First off, while NHSX is now officially a thing it is also, in another sense, not a thing.

NHSX is not a new arms-length body even though it will probably act like one. It’s not a legal entity and won’t become one. NHSX is an agreement between two (or three if you count NHSI) organisations to pool their digital responsibilities, with the terms not yet fully articulated.

It will have a chief executive (probably employed by DHSC) but it will not employ any staff. Instead, NHS England, NHS Improvement and DHSC staff will continue to be employed by their respective organisations while working together as NHSX. NHS Digital will now report to NHSX, but legally it will still be accountable to DHSC and Parliament.

Mr Hancock has said NHSX will have all the operational, financial and policy powers of NHSE and DHSC combined when it comes to digital. Taken together, the mandate for oversight of central tech funding, policy, IT standards, cyber standards, industry collaboration, contract reform, and embedding digital skills should give NHSX substantial power to accelerate digital transformation.

But it is likely to be a derived power, dependent on continuing agreement between the organisations that support it. Throwing these senior digital folks together might be valuable, in the way the best sustainability and transformation partnerships may claim to have better relationships and more coordination. But it might go the other way, with competing interests defending their own patches.

And because NHSX is not replacing any existing organisations, it may also become just another voice in the digital cacophony.

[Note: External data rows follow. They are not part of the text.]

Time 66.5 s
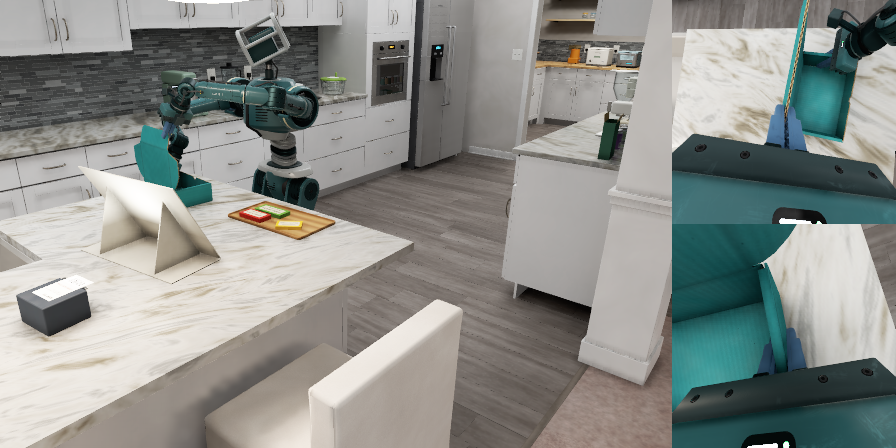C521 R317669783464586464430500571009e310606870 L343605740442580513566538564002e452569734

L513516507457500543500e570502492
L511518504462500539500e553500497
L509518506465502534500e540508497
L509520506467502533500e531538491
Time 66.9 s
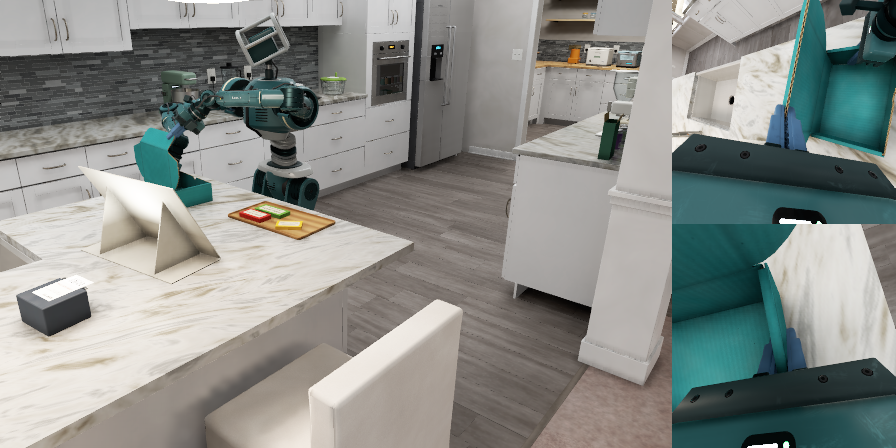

DHSC hasn’t even decided whether to disband the digital delivery and national information boards, both established, like NHSX, to improve the coordination of NHS digital policy.

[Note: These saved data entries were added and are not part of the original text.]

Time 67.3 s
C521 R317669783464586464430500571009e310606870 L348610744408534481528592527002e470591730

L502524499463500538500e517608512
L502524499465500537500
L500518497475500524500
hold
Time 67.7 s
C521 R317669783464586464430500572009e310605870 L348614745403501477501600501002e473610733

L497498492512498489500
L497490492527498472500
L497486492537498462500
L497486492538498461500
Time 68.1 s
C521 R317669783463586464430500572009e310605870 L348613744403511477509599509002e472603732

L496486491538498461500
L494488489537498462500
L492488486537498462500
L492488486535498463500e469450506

An NHS Digital staff memo that went out on Monday, obtained by HSJ, described NHSX’s remit as “evolving”. But its first task would be “defining a strategy and roadmap for digital transformation” and helping “the NHS to look outwards to the health tech market”. The NHS already has more than one digital strategy/roadmap/vision and many organisations interfacing with the tech industry. It is not clear it needs another.

Whose quango is this quango?

NHSX is very much Matt Hancock’s project and one of the initial aims was to give him more power, and conversely, NHS England less, to direct digital policy. But it is not clear that this is what will occur.

An early proposed version of NHSX would have placed it firmly within DHSC with its own director general reporting to Mr Hancock. This model, HSJ was told, was not popular within NHS England and what was announced on Tuesday is far looser. NHSX will float somewhere between NHSE/I and DHSC with the chief executive accountable to both organisations.

NHS England remains responsible for delivering the long-term plan, much of which relies on new tech. Many of the top digital brass at NHSX (NHS chief information officer, chief clinical information officer, and chief digital officer) will still receive their pay cheques from NHSE.

In his statement in support of NHSX, NHS England deputy chief executive Matthew Swindells emphasised its roles to “help us” deliver the long-term plan (NHS England’s plan). It is hard to imagine Mr Swindells completely surrendering his current responsibility for setting NHS IT policy, given its fundamental importance to the plan.

Much may rely on the personal ability of whoever becomes NHSX’s new chief executive to bring disparate voices together. NHSX success or otherwise could rely more on that person’s personal power to persuade than the power to direct.